Please add a definition for any word that you think may need one. A definition does not only *define* the meaning of something, it also *precise* the meaning, so we all know what we are talking about.

Definitions

Log record. A single pack of information, collected from the user's application, that is candidate to be put in log. In a simple case the log record will be represented as a line of text in the log file after being processed by the logging library.
Log attribute. An "attribute" is basically a piece of information of which the logging record consists. Attributes may have different types (integrals, strings and more complex types). Some examples of attributes: timestamp, filename, line number, the trace itself.
Log sink. A target, to which all log records are fed after being collected from user's application.
Log source. An entry point for user's application to put log records to. In a simple case it is an object (logger) which maintains a set of attributes that will form a log record upon user's request.
Log filter. A predicate that takes a log record and tells weither this record should be passed through or discarded.
Logging core. The global entity that maintains connection between sources and sinks and applies filters to records.
i18n. Internationalization. The ability to manipulate wide characters.

Major Requirements

These are the corner-stones, which define the following view and direction of further development of the more detailed functional requirements.

Simplicity. A small example code snippet should be enough to get the feel of the library and be ready to use its basic features.
Extensibility. A user should be able to extend library's functionality in ways of collecting and storing information into logs.
Performance. The library should make as least performance impact on the user's application as possible.

Functional Requirements

In this part the requested functionalities are described. Please, be as specific and precise as possible here, in order to elide misunderstandings. And if possible, a short rationale would be nice.

1. Thread safety (Andrey Semashev)

The library should be able to operate in a multithreaded environment. The major thread safety policy seems to me as follows:

Logging core and sinks are thead-safe.
Log sources are not necessarily thread-safe. In particular, a logger object does not need to be thread-safe.

The main idea here, of course, is that the program should be able to generate log messages from any thread.

Rationale: For performance reasons threads should not share loggers.

John Torjo : There should be no need for a "logging core".

Andrey Semashev: The points of the core are (a) to interconnect loggers and sinks and (b) to provide the way to global filtering and storing global and thread-specific attributes.

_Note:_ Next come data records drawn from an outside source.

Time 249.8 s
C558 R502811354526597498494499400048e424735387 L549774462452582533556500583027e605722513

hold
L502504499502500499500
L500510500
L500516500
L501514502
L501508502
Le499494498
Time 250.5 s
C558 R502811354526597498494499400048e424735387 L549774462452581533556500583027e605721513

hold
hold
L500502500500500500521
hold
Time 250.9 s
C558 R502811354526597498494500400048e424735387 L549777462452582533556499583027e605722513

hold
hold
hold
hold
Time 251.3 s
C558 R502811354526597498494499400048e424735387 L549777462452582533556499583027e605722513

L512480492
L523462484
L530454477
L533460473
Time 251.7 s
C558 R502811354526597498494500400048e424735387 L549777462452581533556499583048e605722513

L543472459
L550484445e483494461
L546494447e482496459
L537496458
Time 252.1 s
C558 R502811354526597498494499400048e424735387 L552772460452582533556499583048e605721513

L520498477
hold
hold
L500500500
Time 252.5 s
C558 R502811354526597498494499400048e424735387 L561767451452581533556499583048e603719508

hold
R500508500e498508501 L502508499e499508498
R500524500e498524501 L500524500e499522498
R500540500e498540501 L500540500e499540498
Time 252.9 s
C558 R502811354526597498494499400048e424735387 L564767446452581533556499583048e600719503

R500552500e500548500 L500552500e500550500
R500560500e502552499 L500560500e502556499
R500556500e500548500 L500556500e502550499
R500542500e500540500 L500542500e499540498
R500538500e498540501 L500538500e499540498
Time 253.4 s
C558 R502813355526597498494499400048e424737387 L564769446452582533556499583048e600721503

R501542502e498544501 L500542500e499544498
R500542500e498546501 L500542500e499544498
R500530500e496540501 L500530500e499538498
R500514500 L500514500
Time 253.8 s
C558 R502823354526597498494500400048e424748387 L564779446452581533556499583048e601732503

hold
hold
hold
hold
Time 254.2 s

2. Scope logging (Andrey Semashev)

The library should offer the ability to maintain a stack of named scopes. The stack should be a supported as a log attribute and available for sinks to be written to output. The stack should be modified with a scope guard objects, provided by the library. The guard objects should have an optional ability to issue a log record upon construction and destruction. Since the stack is thread-local, the functionality is to be provided by the logging core. For performance reasons only C-string constants should be supported as scope names.

Rationale:

It is very convenient to see the sequence of calls that led to the given line of a log.

Example:

class A
{
  logger m_log;

  void foo(int n, string const& s)
  {
    log_scope scope("A::foo"); // Indicate that we have entered the function "A::foo", no log records are made
    // Another useful feature incorporating macros:
    BOOST_LOG_FUNCTION("A::foo", (n)(s)); // Will log something like "A::foo(n = 10, s = \"Hello\")"

    switch (n)
    {
      case 1:
      {
        // Equivalent to:
        //log_scope case_scope("case 1");
        //m_log << "Entered scope \"case 1\"";

        log_scope case_scope(m_log, "case 1", true); // Indicate that "case 1" have been selected
                                                     // The additional flag and logger indicate that
                                                     // an actual log record should be made on case_scope construction
                                                     // and destruction

        m_log.strm() << "Working..."; // This record would contain a stack [...->"A::foo"->"case 1"]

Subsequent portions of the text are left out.